One of Bachmann's congressional colleagues, New York Democrat Nita Lowey, had called on NBC to apologize for its "insulting and inappropriate" treatment of its guest.
An NBC spokeswoman didn't immediately return a phone message from The Associated Press.
The song begins with a distinctive "la la la la la la la la la" refrain — the only words audible before Bachmann, smiling and waving to the audience, sat down.
The song itself, about a relationship gone wrong, isn't political. Among its cleanest lyrics: "She always says she needs you, but you know she really don't care."

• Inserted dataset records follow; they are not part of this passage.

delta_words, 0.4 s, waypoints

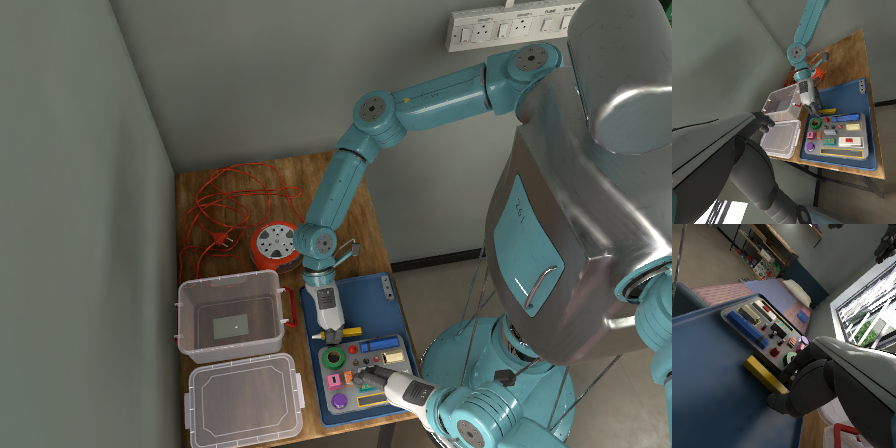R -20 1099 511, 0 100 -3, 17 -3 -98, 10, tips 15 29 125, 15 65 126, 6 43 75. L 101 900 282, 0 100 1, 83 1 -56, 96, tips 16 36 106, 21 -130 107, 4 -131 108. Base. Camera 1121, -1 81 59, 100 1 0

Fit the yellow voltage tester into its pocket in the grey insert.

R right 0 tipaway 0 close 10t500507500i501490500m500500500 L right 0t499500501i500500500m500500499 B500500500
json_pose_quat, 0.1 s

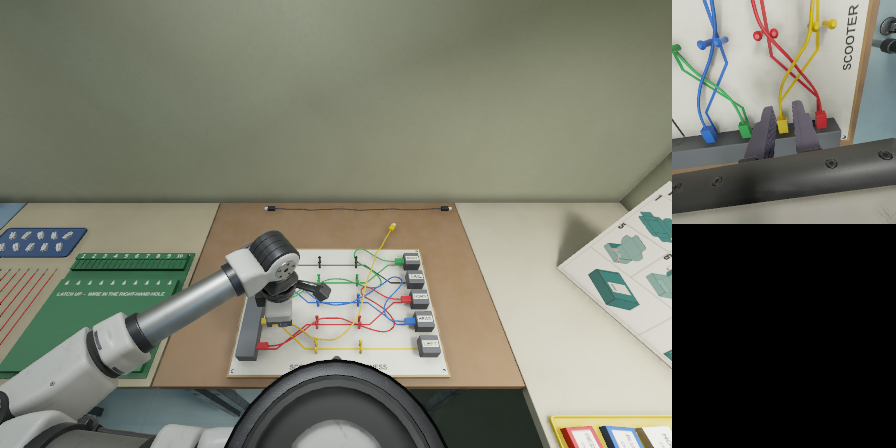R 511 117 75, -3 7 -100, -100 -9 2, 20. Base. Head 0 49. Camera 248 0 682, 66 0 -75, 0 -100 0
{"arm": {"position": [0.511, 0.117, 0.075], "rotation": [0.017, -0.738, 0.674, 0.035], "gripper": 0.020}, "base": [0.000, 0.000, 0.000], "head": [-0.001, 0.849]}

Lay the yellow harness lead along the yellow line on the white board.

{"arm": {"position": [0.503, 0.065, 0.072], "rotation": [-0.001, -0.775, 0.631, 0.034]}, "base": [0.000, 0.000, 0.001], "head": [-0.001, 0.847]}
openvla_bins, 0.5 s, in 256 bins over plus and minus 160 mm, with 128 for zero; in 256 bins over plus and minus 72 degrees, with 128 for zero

"Aight late night walkon song devotees: you love it when we snark: this next one takes the cake. ask around cause i aint tweeting title," tweeted Roots' cofounder Questlove.
The Roots frequently make sly, often obscure, song choices as Fallon's guests are introduced.
When Fox Business Network's Lou Dobbs came out, they played part of Genesis' "Illegal Alien," a reference to Dobbs' frequent commentaries on the topic. Current TV host Keith Olbermann, formerly of MSNBC, heard part of Klymaxx's "I Miss You." Kathie Lee Gifford was saluted with UB40's "Red Red Wine," a reference to the drink she often shares on-air with "Today" co-host Hoda Kotb.